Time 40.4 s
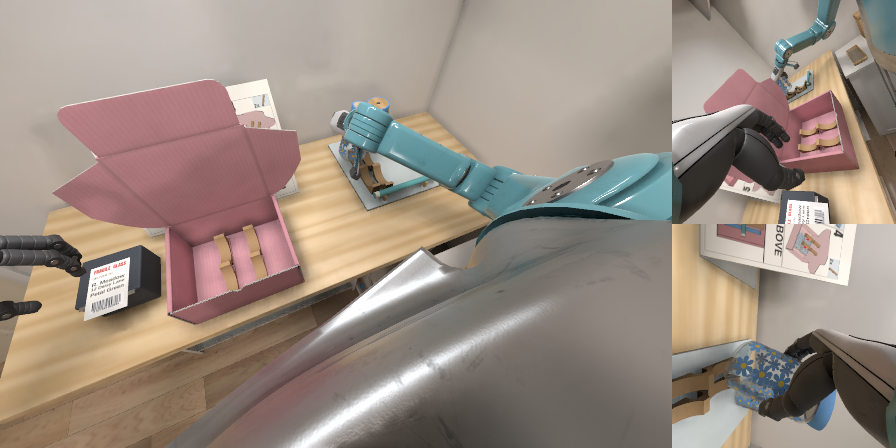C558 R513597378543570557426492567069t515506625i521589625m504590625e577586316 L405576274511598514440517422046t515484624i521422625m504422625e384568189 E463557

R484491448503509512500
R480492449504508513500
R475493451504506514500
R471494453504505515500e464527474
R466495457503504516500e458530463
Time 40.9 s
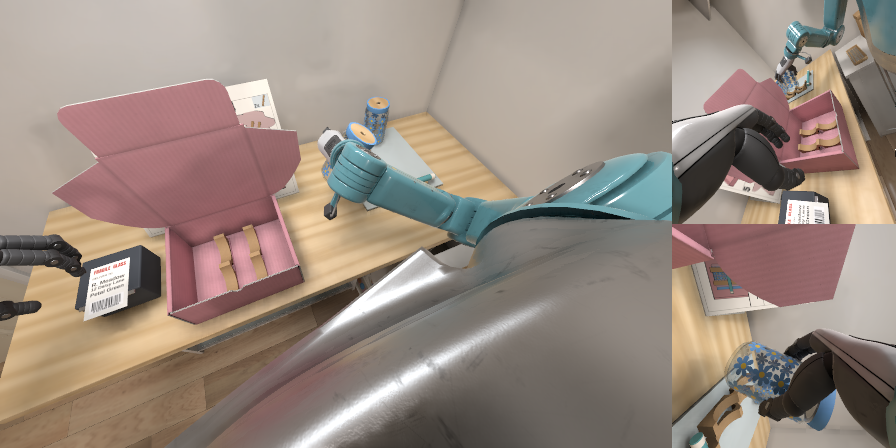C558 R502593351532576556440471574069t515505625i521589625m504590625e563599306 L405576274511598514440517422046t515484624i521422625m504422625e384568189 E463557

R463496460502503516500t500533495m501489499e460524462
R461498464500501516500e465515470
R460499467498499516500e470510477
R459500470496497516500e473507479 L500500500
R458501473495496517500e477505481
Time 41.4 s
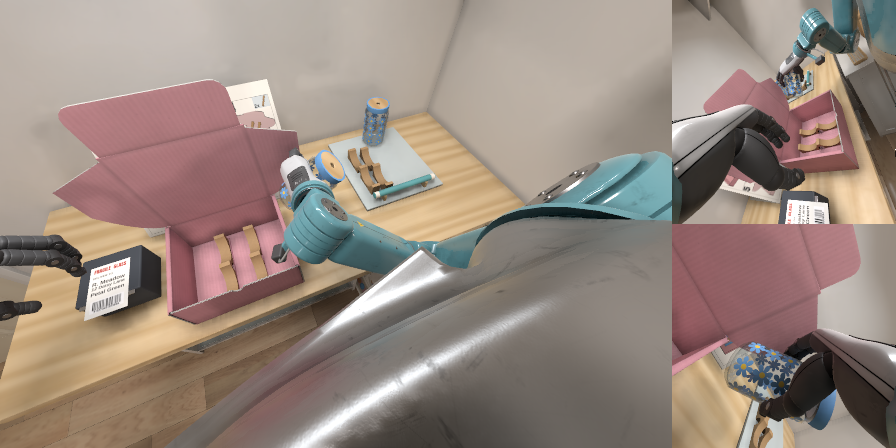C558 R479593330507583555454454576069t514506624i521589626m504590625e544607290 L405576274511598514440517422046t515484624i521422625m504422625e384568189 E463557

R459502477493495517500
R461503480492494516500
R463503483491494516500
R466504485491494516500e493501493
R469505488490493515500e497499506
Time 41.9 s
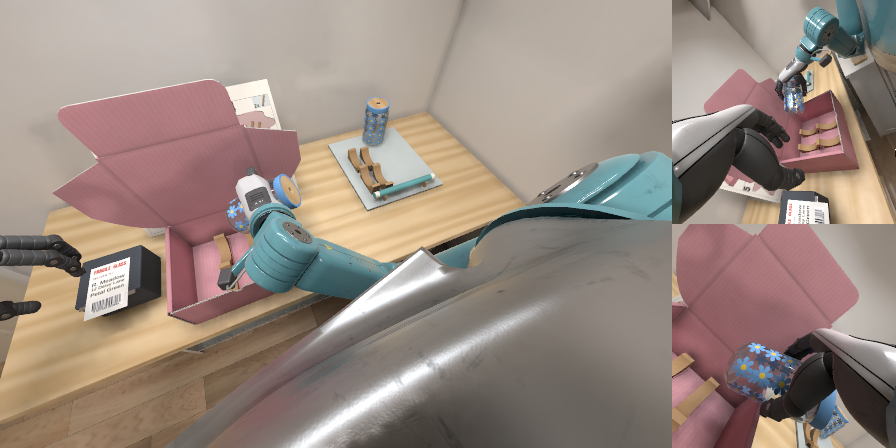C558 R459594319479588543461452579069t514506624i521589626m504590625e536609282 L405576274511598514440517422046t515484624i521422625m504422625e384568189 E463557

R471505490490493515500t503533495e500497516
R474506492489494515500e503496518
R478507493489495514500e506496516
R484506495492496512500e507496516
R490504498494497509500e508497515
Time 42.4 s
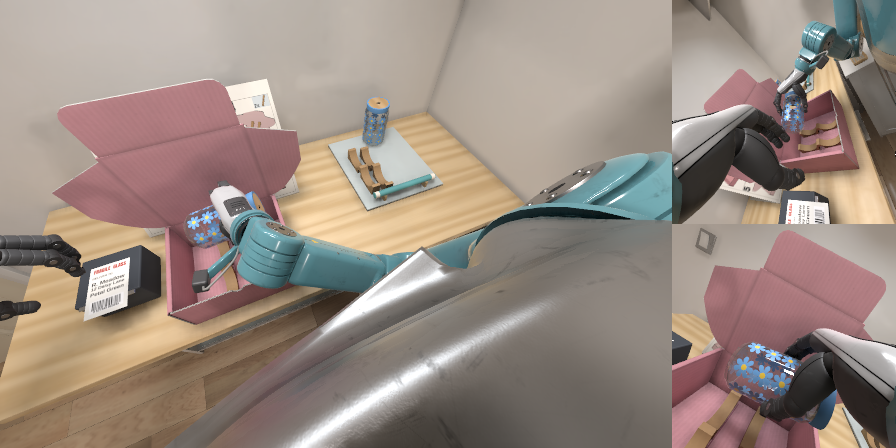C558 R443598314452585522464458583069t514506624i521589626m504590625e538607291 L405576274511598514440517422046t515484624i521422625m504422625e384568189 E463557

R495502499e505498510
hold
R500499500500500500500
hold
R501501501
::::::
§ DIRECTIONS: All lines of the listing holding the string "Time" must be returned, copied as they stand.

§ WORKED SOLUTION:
Time 40.4 s
Time 40.9 s
Time 41.4 s
Time 41.9 s
Time 42.4 s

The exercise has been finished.